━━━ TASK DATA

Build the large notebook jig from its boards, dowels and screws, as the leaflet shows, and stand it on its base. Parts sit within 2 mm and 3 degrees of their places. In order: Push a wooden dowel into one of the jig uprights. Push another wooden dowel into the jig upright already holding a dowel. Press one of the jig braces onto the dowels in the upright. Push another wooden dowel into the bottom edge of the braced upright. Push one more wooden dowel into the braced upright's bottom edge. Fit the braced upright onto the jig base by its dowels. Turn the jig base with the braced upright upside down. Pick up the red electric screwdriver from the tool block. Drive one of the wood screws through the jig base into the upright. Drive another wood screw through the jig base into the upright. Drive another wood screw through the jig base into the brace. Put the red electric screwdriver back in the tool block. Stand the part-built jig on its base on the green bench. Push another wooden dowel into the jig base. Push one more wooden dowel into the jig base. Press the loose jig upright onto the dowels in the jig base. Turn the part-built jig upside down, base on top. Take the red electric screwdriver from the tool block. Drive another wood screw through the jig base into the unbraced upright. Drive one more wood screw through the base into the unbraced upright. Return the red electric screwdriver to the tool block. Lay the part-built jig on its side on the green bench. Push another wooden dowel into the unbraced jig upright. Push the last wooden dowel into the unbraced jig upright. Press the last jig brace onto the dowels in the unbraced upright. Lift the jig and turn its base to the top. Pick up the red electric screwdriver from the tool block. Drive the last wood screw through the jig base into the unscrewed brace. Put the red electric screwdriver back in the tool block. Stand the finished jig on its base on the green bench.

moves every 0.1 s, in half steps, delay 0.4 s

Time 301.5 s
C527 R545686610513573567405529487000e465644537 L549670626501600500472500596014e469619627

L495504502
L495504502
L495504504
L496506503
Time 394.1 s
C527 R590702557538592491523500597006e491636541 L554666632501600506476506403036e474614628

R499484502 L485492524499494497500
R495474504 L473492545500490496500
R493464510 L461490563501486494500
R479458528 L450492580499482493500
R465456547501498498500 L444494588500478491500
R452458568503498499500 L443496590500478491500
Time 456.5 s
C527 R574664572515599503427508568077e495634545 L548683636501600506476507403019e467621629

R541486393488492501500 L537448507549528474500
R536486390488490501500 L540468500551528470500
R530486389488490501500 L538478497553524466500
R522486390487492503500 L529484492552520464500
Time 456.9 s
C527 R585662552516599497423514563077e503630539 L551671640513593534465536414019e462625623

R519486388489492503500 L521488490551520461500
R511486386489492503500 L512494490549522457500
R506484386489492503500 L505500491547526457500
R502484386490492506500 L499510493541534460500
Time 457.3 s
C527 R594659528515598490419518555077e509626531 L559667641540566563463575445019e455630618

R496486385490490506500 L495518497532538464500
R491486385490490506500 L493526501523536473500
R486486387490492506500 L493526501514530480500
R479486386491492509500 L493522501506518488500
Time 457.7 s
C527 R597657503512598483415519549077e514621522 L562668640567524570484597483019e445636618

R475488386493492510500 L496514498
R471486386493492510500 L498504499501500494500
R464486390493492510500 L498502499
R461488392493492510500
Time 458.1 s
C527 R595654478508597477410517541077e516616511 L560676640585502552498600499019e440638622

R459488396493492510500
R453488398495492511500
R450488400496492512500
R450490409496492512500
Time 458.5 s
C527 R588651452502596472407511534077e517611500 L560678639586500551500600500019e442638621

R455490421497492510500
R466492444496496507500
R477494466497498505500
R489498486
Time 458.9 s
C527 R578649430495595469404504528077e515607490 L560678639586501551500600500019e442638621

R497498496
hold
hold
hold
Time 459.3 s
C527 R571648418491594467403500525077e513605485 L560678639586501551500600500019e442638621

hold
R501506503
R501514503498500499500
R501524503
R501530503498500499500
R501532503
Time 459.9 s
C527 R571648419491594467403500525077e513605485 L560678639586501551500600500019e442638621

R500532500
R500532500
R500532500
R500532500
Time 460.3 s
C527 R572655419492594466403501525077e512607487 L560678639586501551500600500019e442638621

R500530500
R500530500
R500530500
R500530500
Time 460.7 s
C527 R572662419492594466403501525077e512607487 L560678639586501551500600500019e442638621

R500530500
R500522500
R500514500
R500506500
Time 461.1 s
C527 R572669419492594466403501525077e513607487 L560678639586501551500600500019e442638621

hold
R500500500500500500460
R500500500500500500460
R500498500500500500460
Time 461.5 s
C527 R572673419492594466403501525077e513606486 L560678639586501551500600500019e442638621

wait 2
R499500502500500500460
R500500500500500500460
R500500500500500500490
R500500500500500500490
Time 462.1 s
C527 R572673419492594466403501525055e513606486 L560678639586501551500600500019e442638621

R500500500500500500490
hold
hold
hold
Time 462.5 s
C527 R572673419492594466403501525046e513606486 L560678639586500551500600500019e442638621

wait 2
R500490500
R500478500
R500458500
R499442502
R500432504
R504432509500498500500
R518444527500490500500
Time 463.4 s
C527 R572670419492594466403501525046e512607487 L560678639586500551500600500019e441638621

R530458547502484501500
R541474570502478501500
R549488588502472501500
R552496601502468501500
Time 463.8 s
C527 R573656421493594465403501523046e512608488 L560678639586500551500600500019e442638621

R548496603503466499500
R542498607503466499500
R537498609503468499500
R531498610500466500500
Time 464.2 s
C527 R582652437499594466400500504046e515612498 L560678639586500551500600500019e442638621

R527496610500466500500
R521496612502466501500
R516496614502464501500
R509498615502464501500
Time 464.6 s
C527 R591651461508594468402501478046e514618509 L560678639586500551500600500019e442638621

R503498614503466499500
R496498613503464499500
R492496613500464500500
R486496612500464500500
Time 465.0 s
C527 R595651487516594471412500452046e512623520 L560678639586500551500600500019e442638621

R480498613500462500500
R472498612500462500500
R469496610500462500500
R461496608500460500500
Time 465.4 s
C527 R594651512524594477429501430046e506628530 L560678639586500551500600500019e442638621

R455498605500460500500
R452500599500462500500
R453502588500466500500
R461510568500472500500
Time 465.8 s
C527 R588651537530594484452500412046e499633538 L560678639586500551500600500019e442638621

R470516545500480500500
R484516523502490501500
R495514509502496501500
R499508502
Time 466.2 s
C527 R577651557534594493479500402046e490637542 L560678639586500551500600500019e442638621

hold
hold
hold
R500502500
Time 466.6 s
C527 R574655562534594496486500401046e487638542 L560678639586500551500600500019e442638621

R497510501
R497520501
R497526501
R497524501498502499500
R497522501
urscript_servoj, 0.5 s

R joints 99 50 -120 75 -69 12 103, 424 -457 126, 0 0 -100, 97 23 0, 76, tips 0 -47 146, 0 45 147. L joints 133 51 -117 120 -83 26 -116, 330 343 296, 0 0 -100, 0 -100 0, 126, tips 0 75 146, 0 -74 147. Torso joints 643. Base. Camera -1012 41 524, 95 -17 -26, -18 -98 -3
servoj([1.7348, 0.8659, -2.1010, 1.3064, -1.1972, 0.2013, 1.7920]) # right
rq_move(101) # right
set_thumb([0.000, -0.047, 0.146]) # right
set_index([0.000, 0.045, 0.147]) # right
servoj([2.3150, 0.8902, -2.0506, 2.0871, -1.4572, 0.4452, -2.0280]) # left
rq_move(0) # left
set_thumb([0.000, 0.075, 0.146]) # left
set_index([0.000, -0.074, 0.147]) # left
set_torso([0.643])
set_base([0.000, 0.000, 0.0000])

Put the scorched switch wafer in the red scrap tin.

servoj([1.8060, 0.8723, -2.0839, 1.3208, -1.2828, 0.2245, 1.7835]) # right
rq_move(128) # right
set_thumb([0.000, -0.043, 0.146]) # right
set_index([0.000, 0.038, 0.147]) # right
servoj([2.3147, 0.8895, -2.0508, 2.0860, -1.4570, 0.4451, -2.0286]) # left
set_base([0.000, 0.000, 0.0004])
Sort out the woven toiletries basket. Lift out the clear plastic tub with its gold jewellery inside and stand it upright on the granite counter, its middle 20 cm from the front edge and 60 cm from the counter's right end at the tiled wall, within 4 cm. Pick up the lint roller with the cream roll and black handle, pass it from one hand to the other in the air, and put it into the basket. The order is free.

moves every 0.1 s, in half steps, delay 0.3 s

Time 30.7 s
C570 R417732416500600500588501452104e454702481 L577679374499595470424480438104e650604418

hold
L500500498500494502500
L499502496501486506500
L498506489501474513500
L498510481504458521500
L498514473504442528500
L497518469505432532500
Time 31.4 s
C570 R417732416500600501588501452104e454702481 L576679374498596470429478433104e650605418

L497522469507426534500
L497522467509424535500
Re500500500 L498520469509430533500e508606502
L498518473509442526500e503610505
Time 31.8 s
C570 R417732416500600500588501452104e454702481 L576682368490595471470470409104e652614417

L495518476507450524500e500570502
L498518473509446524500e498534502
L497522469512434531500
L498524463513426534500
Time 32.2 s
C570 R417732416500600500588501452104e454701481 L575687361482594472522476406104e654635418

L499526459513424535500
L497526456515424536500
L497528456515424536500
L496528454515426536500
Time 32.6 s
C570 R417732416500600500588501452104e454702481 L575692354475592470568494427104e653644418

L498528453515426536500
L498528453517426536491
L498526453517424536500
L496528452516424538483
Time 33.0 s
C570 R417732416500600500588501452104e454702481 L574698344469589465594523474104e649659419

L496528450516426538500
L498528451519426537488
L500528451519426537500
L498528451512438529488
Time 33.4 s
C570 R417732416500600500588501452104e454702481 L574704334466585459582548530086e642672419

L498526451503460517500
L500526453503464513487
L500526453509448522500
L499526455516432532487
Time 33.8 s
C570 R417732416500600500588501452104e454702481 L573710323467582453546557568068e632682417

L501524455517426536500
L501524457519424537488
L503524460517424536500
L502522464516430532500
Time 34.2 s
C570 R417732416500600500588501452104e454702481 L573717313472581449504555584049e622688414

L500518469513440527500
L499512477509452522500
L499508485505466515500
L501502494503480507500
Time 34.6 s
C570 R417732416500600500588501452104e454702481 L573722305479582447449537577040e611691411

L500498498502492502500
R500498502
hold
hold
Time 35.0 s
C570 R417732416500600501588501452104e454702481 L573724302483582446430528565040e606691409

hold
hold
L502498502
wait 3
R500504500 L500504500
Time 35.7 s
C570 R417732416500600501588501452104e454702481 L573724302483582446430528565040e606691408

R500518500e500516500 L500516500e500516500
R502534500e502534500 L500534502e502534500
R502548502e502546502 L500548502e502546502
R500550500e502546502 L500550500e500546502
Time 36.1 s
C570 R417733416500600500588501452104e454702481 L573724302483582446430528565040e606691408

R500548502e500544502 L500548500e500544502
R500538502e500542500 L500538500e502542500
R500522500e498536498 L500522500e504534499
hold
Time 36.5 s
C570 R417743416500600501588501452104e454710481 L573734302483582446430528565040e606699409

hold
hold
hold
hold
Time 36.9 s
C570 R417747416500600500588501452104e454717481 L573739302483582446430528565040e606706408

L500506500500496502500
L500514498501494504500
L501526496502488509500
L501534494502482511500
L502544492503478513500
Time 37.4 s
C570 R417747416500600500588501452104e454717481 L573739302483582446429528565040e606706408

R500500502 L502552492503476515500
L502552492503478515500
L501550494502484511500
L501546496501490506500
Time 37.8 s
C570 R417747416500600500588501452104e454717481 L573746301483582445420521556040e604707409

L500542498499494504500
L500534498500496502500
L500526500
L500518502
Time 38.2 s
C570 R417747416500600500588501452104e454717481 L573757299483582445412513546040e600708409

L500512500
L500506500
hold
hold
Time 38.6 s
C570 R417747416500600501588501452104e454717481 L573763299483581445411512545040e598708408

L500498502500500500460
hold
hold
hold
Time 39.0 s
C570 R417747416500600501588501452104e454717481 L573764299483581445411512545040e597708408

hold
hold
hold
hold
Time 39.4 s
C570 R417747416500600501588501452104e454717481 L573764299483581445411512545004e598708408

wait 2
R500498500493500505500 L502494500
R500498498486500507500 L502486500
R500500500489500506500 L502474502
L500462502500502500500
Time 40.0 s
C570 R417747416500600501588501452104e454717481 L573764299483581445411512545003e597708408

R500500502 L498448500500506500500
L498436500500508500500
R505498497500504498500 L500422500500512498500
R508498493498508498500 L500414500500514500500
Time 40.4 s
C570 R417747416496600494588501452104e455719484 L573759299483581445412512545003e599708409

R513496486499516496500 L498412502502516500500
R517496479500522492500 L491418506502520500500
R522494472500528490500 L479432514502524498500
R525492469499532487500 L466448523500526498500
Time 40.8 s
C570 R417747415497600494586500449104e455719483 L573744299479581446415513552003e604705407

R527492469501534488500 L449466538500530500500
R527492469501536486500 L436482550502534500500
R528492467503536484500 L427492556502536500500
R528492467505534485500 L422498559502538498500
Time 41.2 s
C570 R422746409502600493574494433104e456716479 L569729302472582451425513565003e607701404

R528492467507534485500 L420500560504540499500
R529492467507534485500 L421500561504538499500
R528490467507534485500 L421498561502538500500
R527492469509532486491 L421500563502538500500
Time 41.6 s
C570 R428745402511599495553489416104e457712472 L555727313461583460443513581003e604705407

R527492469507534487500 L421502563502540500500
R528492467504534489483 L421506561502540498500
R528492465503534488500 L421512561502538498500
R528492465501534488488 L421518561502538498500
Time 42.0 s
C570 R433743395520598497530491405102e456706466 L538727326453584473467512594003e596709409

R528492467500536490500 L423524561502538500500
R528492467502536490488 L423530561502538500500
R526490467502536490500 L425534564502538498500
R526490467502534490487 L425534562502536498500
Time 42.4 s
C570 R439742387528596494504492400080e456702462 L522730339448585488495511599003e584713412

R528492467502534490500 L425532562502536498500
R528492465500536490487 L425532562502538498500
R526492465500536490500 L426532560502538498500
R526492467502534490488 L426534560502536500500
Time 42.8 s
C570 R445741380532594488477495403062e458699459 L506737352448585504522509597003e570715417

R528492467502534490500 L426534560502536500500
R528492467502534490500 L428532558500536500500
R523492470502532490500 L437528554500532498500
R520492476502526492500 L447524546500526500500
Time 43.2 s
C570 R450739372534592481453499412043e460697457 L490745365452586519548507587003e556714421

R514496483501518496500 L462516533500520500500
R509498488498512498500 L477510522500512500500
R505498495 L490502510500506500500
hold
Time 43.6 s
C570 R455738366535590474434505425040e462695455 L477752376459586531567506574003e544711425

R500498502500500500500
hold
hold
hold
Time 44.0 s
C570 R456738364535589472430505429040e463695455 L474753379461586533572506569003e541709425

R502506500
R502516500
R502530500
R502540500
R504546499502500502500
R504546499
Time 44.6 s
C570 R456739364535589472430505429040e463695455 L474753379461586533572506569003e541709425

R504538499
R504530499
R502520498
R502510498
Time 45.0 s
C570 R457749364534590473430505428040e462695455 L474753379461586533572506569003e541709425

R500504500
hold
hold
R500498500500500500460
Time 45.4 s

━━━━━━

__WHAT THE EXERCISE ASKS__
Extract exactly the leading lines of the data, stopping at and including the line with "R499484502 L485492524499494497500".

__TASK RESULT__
Build the large notebook jig from its boards, dowels and screws, as the leaflet shows, and stand it on its base. Parts sit within 2 mm and 3 degrees of their places. In order: Push a wooden dowel into one of the jig uprights. Push another wooden dowel into the jig upright already holding a dowel. Press one of the jig braces onto the dowels in the upright. Push another wooden dowel into the bottom edge of the braced upright. Push one more wooden dowel into the braced upright's bottom edge. Fit the braced upright onto the jig base by its dowels. Turn the jig base with the braced upright upside down. Pick up the red electric screwdriver from the tool block. Drive one of the wood screws through the jig base into the upright. Drive another wood screw through the jig base into the upright. Drive another wood screw through the jig base into the brace. Put the red electric screwdriver back in the tool block. Stand the part-built jig on its base on the green bench. Push another wooden dowel into the jig base. Push one more wooden dowel into the jig base. Press the loose jig upright onto the dowels in the jig base. Turn the part-built jig upside down, base on top. Take the red electric screwdriver from the tool block. Drive another wood screw through the jig base into the unbraced upright. Drive one more wood screw through the base into the unbraced upright. Return the red electric screwdriver to the tool block. Lay the part-built jig on its side on the green bench. Push another wooden dowel into the unbraced jig upright. Push the last wooden dowel into the unbraced jig upright. Press the last jig brace onto the dowels in the unbraced upright. Lift the jig and turn its base to the top. Pick up the red electric screwdriver from the tool block. Drive the last wood screw through the jig base into the unscrewed brace. Put the red electric screwdriver back in the tool block. Stand the finished jig on its base on the green bench.

moves every 0.1 s, in half steps, delay 0.4 s

Time 301.5 s
C527 R545686610513573567405529487000e465644537 L549670626501600500472500596014e469619627

L495504502
L495504502
L495504504
L496506503
Time 394.1 s
C527 R590702557538592491523500597006e491636541 L554666632501600506476506403036e474614628

R499484502 L485492524499494497500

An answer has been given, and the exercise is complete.